I found chunking down the prompts to do specific tasks helped improve the quality of output, prompt adherence and speed. If I wanted more specific elements in future experiment I would use this stepping approach further.

The process took about five different variations of prompts before it landed in territory I found acceptable for my context and tone. You’d need to tailor yours to your own voice.

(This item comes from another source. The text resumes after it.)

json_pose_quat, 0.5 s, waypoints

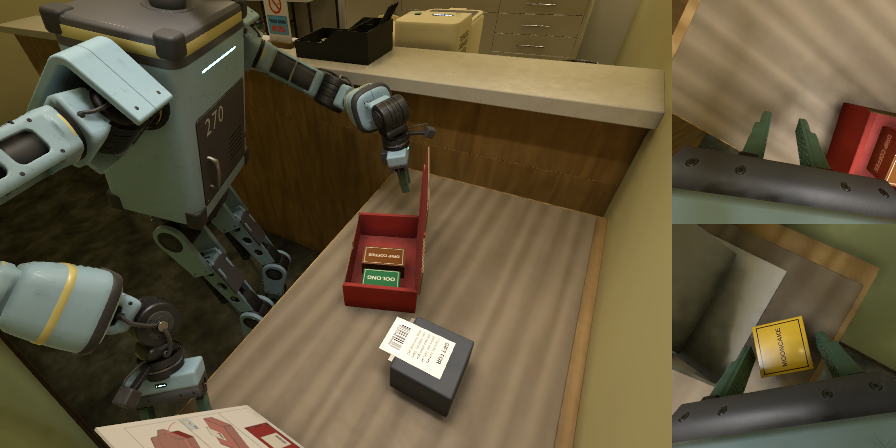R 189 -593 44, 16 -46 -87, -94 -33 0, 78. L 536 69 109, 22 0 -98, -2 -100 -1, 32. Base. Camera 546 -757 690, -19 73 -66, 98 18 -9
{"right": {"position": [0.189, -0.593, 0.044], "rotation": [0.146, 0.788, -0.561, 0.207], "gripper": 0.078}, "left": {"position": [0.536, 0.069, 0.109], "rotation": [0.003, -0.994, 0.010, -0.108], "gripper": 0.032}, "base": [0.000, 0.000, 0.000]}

The prompts live in the Prompts/ directory in the GitHub repository.


What I Learned

What I’m Not Automating

I’ve been asking myself what should AI handle and what must stay human. I’ve been sitting with this since writing about Social Mediation and AI.

The answer I keep landing on. AI can manage the formatting. Not the reflecting. The structure. Not the relationship.

Speaking the session out loud. Hearing my own words. I want AI to speed up what comes after. The administrative slog that pulls me out of clinical headspace.

The Joy of Building

Building my first piece of tailored software felt like using ChatGPT for the first time. A door opened. Six months ago I didn’t know what an IDE was, never committed to git, never ran a Python script. Now I have a development workflow and am comfortable in the CLI.

The gap between “not a coder” and “can build tools” is smaller than the industry wants you to believe.

The Vision vs. The Reality

Could I build a full client management system on device? I think so. Scheduling. Intake. Notes. Billing. All local LLMs. File Over App all the way down. It’s possible. Though it would take a lot of work and I’m happy to have taken the experiment.

Real software takes teams though. Iterations. Years. Great tools come from deep domain expertise plus technical craft. I know what I want as a clinician. I’m still learning how to build it.

So for now I’m happy with my small Malleable tool.


License: MIT — use freely, modify, share.
Contact: hello@maxmilne.com
More context: AI and Privacy in Therapeutic Work


How this was made: This code was “vibe coded”—written through conversation with AI assistants (Roo Code and Claude Code). My contribution is the structure and prompt chains, which I hand-wrote and tested against my preferred clinical outcomes. The AI handled the Python syntax. I have no intention of becoming a software engineer—I’m using AI as a tool to think through problems and build working prototypes.

Built by a therapist using AI tools, not a coder learning therapy. Expect rough edges and thoughtful intentions.